El Partido Demócrata de Milán exige que el municipio se convierta en parte civil en el proceso (posible: las investigaciones están comenzando) contra los policías implicados en los hechos de Rogoredo, donde el 26 de enero un policía disparó contra un traficante de 28 años, matándolo. Así, Michele Albiani, presidente de la Comisión de Seguridad del Palacio Marino: “Es justo esperar el resultado de las investigaciones judiciales”, pero “si se confirman las acusaciones formuladas contra los agentes investigados, creo que el Ayuntamiento de Milán debe evaluar seriamente la constitución de una parte civil. Estamos hablando de hechos muy graves”. Luego, el concejal señala con el dedo al Gobierno: “La zona conocida como bosque de Rogoredo está situada en un terreno que pertenece a RFI, por lo que es competencia del Ministerio de Infraestructuras. Esta zona se encuentra desde hace tiempo en condiciones de abandono y degradación.
Sobre la constitución de un partido civil, mencionada por el Partido Demócrata, el alcalde Giuseppe Sala (foto) no responde. La Liga interviene ante el consejero provincial y secretario, Samuele Piscina: “Nos enfrentamos a otro escenario indigno de la izquierda cruda, que ataca a la policía antes de que la justicia esclarezca los hechos”. Sobre Rogoredo: “Es paradójico que la izquierda, que gobierna Milán desde hace años, siga atribuyendo la responsabilidad a otra parte: las drogas son una enorme lacra social y las políticas sociales, de prevención y de recuperación son responsabilidad directa del municipio. En este frente, el centro izquierda ha fracasado espectacularmente, dejando partes de la ciudad en decadencia. Al contrario, el gobierno está ahí con las acciones de la policía”.

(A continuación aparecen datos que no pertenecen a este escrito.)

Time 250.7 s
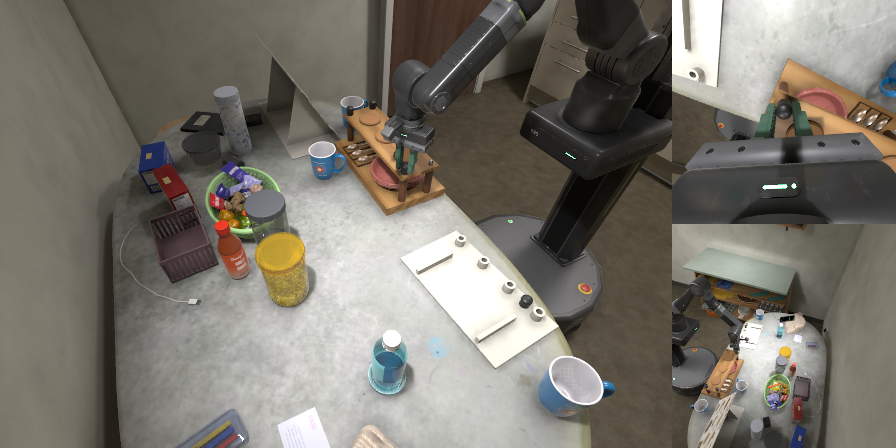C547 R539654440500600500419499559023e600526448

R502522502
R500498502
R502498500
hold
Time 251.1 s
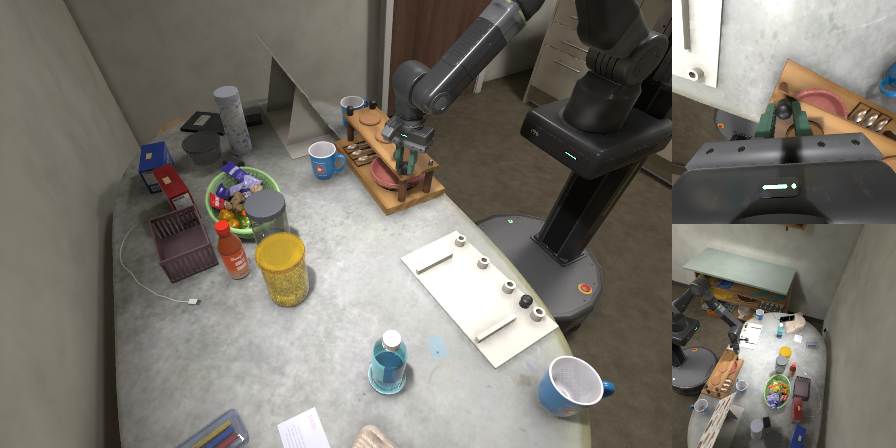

El policía acusado de homicidio intencional declaró que el traficante le había apuntado con un arma (que luego resultó ser de fogueo) y que había disparado desde veinte metros de distancia en defensa propia. Ayer, en la Jefatura de Policía, sus cuatro compañeros, tres hombres y una mujer, fueron interrogados durante horas por el fiscal Giovanni Tarzia y la brigada volante. Los agentes de policía están bajo investigación por complicidad y falta de asistencia. Asistidos por abogados, decidieron responder las preguntas. La confidencialidad es máxima en cuanto al contenido de las entrevistas, pero algunos policías confirmaron la versión dada por los testigos, otros la revisaron. Esta primera versión les metió en problemas. De hecho, según los investigadores, mintieron, para ocultar al colega que disparó, sobre la dinámica y la presencia de testigos.
Las investigaciones revelaron inconsistencias y fuertes dudas, tanto sobre la llamada de auxilio, 20 minutos después del tiroteo, como sobre la presencia real del arma en la mano de la víctima (un arma que el hombre de 28 años – según los sospechosos – sostenía en la mano y que luego fue encontrada junto al cuerpo). Después de ayer, las dudas se habrían intensificado.